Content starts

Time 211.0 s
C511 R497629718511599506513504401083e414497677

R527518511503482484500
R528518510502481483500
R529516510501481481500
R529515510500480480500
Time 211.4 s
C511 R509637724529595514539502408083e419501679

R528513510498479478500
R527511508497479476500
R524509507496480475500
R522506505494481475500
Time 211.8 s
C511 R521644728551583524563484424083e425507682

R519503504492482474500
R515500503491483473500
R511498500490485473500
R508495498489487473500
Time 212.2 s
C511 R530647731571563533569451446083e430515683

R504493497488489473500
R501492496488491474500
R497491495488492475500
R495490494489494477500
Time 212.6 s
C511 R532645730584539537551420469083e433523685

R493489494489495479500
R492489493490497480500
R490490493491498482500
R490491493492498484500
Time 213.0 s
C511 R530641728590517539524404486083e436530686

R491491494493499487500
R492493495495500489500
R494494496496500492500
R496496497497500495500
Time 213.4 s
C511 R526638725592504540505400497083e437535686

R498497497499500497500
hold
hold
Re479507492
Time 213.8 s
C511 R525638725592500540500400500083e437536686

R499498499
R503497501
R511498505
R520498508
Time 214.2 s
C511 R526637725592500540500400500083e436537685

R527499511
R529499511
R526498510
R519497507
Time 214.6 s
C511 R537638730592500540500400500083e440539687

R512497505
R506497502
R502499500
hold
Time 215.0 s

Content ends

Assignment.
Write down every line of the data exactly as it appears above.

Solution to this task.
Time 211.0 s
C511 R497629718511599506513504401083e414497677

R527518511503482484500
R528518510502481483500
R529516510501481481500
R529515510500480480500
Time 211.4 s
C511 R509637724529595514539502408083e419501679

R528513510498479478500
R527511508497479476500
R524509507496480475500
R522506505494481475500
Time 211.8 s
C511 R521644728551583524563484424083e425507682

R519503504492482474500
R515500503491483473500
R511498500490485473500
R508495498489487473500
Time 212.2 s
C511 R530647731571563533569451446083e430515683

R504493497488489473500
R501492496488491474500
R497491495488492475500
R495490494489494477500
Time 212.6 s
C511 R532645730584539537551420469083e433523685

R493489494489495479500
R492489493490497480500
R490490493491498482500
R490491493492498484500
Time 213.0 s
C511 R530641728590517539524404486083e436530686

R491491494493499487500
R492493495495500489500
R494494496496500492500
R496496497497500495500
Time 213.4 s
C511 R526638725592504540505400497083e437535686

R498497497499500497500
hold
hold
Re479507492
Time 213.8 s
C511 R525638725592500540500400500083e437536686

R499498499
R503497501
R511498505
R520498508
Time 214.2 s
C511 R526637725592500540500400500083e436537685

R527499511
R529499511
R526498510
R519497507
Time 214.6 s
C511 R537638730592500540500400500083e440539687

R512497505
R506497502
R502499500
hold
Time 215.0 s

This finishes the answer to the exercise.